Why is %e9 or %fd invalid string to decode using the decodeURIComponent from Javascript?
These characters appear in the middle of a string and I can't understand where the problem is. They are valid hexadecimal characters.
Full string (this is part of a string sent by client app to server and that was being blocked by modsec):
%61%e9%3d%36%7f%00%00%01%00%00%43%fd%a1%5a%00%00%00%43
Sample to decode:
decodeURIComponent("%61%e9%3d%36%7f%00%00%01%00%00%43%fd%a1%5a%00%00%00%43")
Error:
VM222:1 Uncaught URIError: URI malformed
at decodeURIComponent (<anonymous>)
at <anonymous>:1:1
I am using these two functions to encode base64 and decode from base64 (from here:Mozilla):
function c64(t) {
return btoa(encodeURIComponent(t).replace(/%([0-9A-F]{2})/g,
(match, p1) => {
return String.fromCharCode('0x' + p1);
}));
}
function d64(t) {
return decodeURIComponent(atob(t).split('').map(function (c) {
return '%' + ('00' + c.charCodeAt(0).toString(16)).slice(-2);
}).join(''));
}
The original string is in base64:
d64("Yek9Nn8AAAEAAEP9oVoAAABDYek9Nn8AAAEAAEP9oVoAAABD")
returns:
...js:1 Uncaught URIError: URI malformed
at decodeURIComponent (<anonymous>)
This is because the unicode representation of that character in hexadecimal encoding is not "%e9"
or "%E9"
.
Start by typing in console:
"\u00e9"
or "\u00E9"
which is % replaced by "\u00"
in your example.
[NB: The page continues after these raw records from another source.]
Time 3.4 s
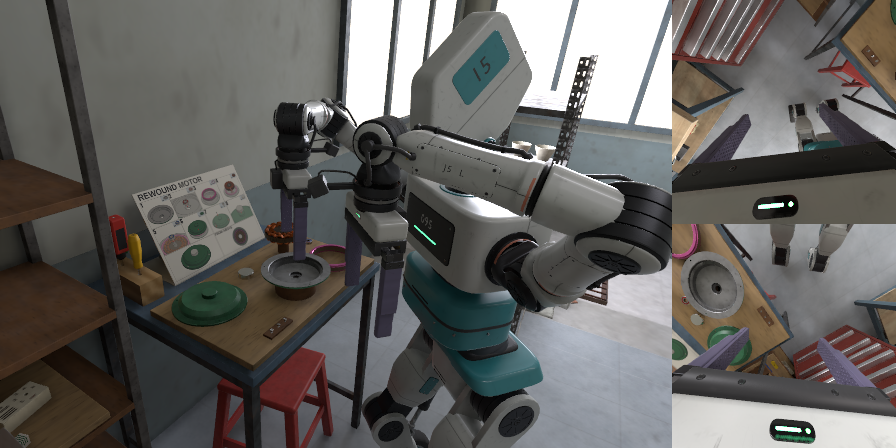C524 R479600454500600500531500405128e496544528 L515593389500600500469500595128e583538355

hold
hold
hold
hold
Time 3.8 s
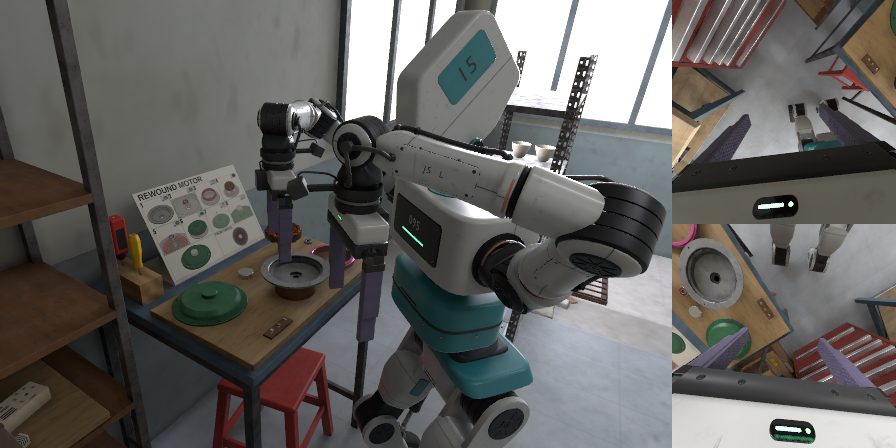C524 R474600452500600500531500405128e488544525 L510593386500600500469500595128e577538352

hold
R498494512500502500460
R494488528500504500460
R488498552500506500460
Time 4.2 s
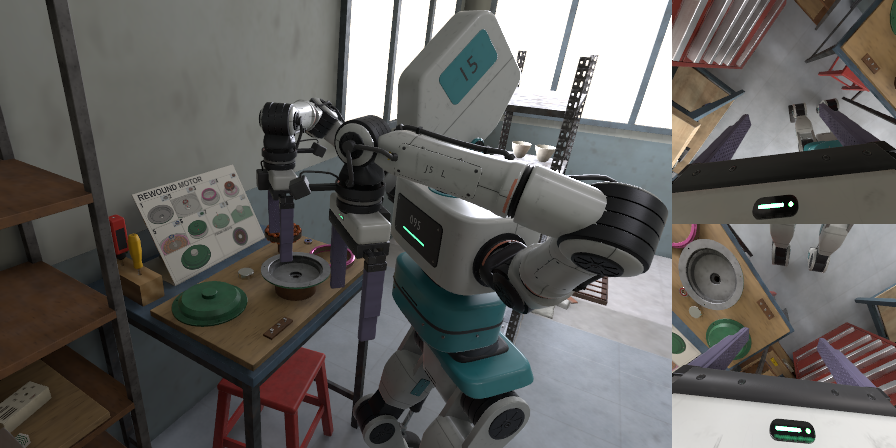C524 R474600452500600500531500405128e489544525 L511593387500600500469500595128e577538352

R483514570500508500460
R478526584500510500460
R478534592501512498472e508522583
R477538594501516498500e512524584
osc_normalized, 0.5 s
You will get:
'é'
You can verify this by running:
escape('é') //"%E9".
Now run
encodeURIComponent('é')
and you will get "%C3%A9"
not "%E9"
. This is because encodeURIComponent
returns hex dump of bytes. If the character is 2 bytes you get %xx%yy
, if 3 bytes you get %xx%yy%zz
.
Try this with "€"
. First do:
escape("€")
, you will get '%u20AC'
or same as "\u20AC"
.
To get the hex dump of its byte code run:
encodeURIComponent("€")
and you will get '%E2%82%AC'
.
This example from Wikipedia 'UTF-8' article explains in detail how '%E2%82%AC'
is calculated. It is the hex dump of 11100010 10000010 10101100
.